Pathways

Undeca-7,9-dienoylcarnitine is an acylcarnitine. The general role of acylcarnitines is to transport acyl-groups, organic acids and fatty acids, from the cytoplasm into the mitochondria so that they can be broken down to produce energy. As part of this process, undeca-7,9-dienoic acid is first transported into the cell via the long-chain fatty acid transport protein 1 (FATP1).

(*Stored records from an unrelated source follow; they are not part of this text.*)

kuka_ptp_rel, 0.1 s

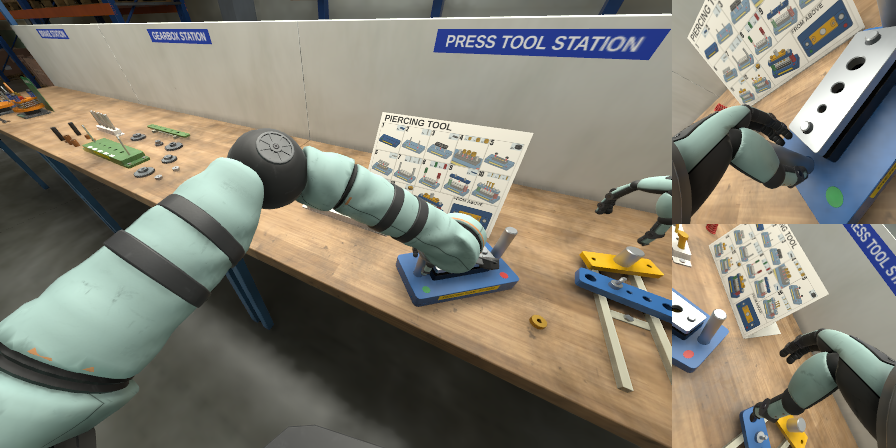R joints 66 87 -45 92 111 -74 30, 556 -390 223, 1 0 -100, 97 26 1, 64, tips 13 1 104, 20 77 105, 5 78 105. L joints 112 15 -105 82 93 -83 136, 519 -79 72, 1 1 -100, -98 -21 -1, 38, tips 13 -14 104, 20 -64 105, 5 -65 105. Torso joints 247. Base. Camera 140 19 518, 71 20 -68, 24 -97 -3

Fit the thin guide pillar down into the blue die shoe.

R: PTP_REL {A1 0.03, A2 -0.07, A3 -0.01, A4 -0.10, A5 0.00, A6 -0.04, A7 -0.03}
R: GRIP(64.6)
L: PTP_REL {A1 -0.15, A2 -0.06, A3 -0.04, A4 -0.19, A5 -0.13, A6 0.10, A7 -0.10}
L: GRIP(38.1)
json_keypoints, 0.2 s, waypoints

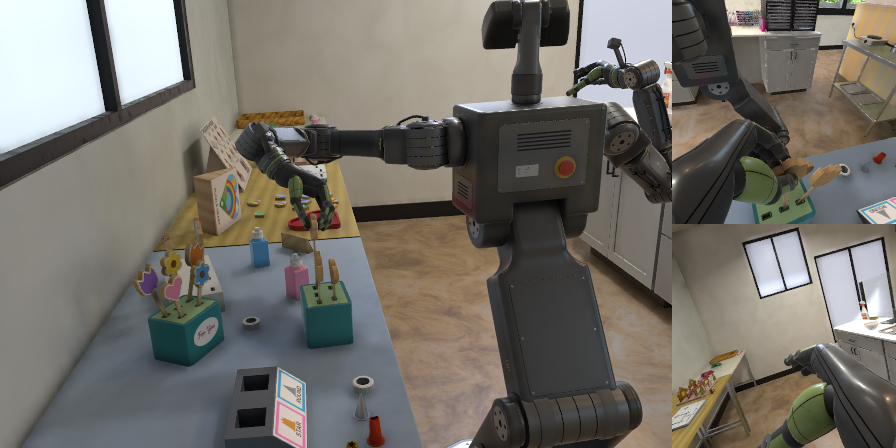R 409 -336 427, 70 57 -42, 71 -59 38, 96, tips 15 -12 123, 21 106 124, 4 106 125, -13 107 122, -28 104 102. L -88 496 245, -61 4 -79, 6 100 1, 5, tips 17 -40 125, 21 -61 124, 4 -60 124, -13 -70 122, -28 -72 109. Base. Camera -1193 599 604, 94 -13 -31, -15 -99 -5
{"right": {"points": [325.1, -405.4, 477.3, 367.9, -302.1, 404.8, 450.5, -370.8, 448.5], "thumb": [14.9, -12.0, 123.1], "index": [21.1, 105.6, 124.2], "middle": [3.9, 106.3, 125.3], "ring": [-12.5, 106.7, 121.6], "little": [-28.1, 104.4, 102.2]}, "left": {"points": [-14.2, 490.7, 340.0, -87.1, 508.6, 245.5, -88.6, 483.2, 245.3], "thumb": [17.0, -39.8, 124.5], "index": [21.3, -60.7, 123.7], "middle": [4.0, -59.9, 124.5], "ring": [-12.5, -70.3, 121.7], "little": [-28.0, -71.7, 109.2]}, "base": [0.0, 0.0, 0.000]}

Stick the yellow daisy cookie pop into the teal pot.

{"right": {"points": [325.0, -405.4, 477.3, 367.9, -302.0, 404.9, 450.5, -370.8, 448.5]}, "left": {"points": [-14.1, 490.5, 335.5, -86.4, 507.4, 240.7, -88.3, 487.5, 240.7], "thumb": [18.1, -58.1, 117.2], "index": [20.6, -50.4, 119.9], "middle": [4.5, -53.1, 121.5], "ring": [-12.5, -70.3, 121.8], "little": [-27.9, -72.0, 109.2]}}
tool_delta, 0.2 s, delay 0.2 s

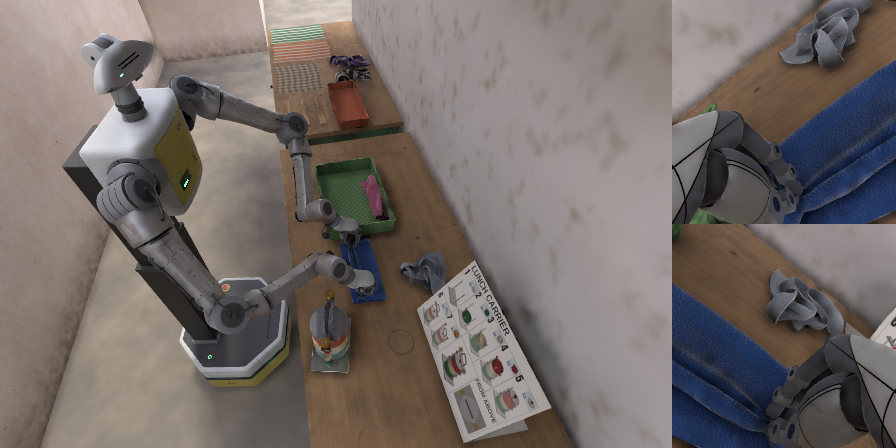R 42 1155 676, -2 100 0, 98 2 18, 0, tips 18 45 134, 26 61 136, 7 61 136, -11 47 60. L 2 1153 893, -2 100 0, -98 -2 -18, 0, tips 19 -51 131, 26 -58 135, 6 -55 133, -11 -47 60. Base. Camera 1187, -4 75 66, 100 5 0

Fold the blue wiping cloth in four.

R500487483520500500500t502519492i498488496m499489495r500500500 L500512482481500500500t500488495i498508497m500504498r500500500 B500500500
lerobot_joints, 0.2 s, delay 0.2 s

Once inside the cell it undergoes a reaction to form an acyl-CoA derivative called undeca-7,9-dienoyl-CoA. This reaction is facilitated by the long-chain fatty-acid CoA ligase 1 protein, which adds a CoA moiety to appropriate acyl groups. Many acyl-CoA groups will then further react with other zwitterionic compounds such as carnitine (to form acylcarnitines) and amino acids (to form acyl amides). The carnitine needed to form acylcarnitines inside the cell is transported into the cell by the organic cation/carnitine transporter 2. In forming an acylcarnitine derivative, undeca-7,9-dienoyl-CoA reacts with L-carnitine to form undeca-7,9-dienoylcarnitine. This reaction is catalyzed by carnitine O-palmitoyltransferase. This enzyme resides in the mitochondrial outer membrane. While this reaction takes place, the undeca-7,9-dienoylcarnitine is moved into the mitochondrial intermembrane space. Following the reaction, the newly synthesized acylcarnitine is transported into the mitochondrial matrix by a mitochondrial carnitine/acylcarnitine carrier protein found in the mitochondrial inner membrane. Once in the matrix, undeca-7,9-dienoylcarnitine can react with the carnitine O-palmitoyltransferase 2 enzyme found in the mitochondrial inner membrane to once again form undeca-7,9-dienoyl-CoA and L-carnitine. Undeca-7,9-dienoyl-CoA then enters into the mitochondrial beta-oxidation pathway to form aceytl-CoA. Acetyl-CoA can go on to enter the TCA cycle, or it can react with L-carnitine to form L-acetylcarnitine in a reaction catalyzed by Carnitine O-acetyltransferase. This reaction can occur in both directions, and L-acetylcarnitine and CoA can react to form acetyl-CoA and L-carnitine in certain circumstances. Finally, acetyl-CoA in the cytosol can be catalyzed by acetyl-CoA carboxylase 1 to form malonyl-CoA, which inhibits the action of carnitine O-palmitoyltransferase 1, thereby preventing undeca-7,9-dienoylcarnitine from forming and thereby preventing it from being transported into the mitochondria.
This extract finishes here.